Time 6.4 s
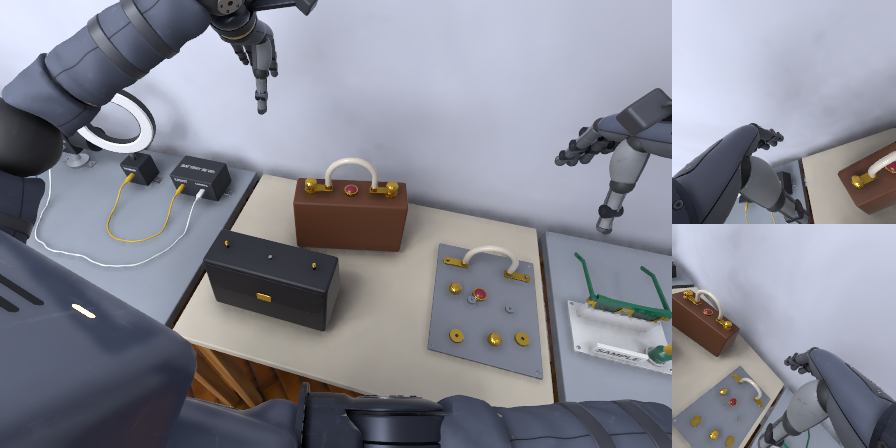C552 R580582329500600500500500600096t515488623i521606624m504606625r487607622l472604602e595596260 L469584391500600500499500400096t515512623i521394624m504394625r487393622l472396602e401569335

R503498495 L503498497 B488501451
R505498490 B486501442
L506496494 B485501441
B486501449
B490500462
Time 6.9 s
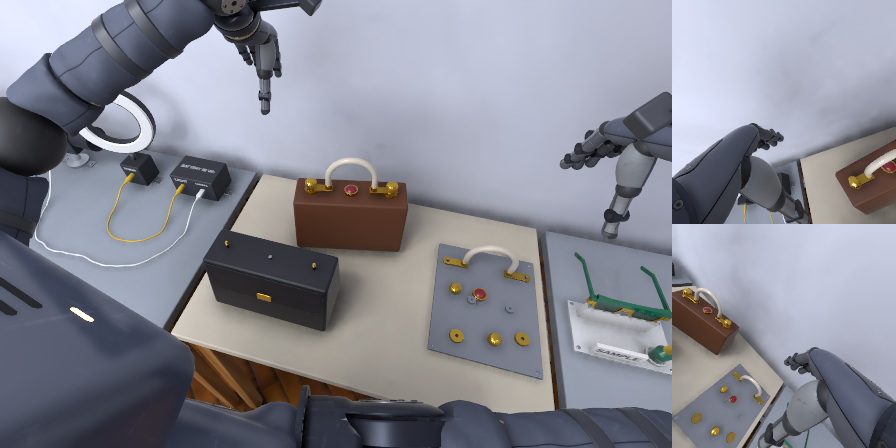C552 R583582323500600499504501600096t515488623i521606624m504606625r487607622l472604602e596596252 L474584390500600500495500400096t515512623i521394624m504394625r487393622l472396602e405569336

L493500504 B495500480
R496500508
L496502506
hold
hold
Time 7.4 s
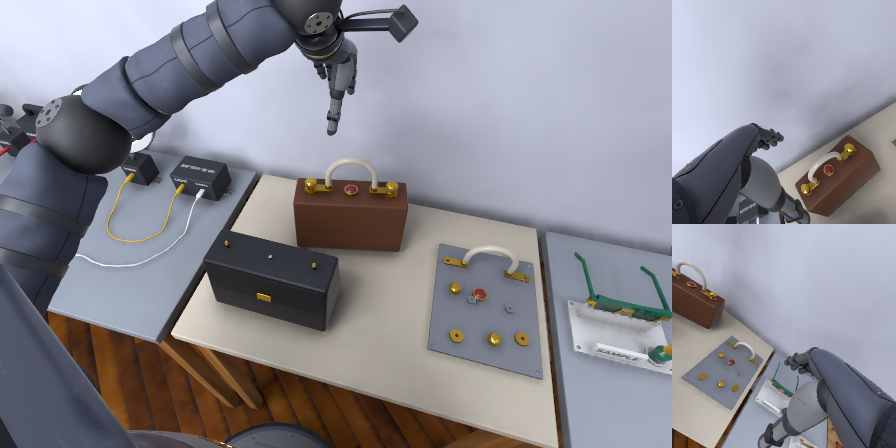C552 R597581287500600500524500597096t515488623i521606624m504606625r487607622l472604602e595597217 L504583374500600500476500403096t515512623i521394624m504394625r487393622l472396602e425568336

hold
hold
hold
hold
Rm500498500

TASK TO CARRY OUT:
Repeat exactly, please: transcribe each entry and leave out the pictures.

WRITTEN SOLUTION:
Time 6.4 s
C552 R580582329500600500500500600096t515488623i521606624m504606625r487607622l472604602e595596260 L469584391500600500499500400096t515512623i521394624m504394625r487393622l472396602e401569335

R503498495 L503498497 B488501451
R505498490 B486501442
L506496494 B485501441
B486501449
B490500462
Time 6.9 s
C552 R583582323500600499504501600096t515488623i521606624m504606625r487607622l472604602e596596252 L474584390500600500495500400096t515512623i521394624m504394625r487393622l472396602e405569336

L493500504 B495500480
R496500508
L496502506
hold
hold
Time 7.4 s
C552 R597581287500600500524500597096t515488623i521606624m504606625r487607622l472604602e595597217 L504583374500600500476500403096t515512623i521394624m504394625r487393622l472396602e425568336

hold
hold
hold
hold
Rm500498500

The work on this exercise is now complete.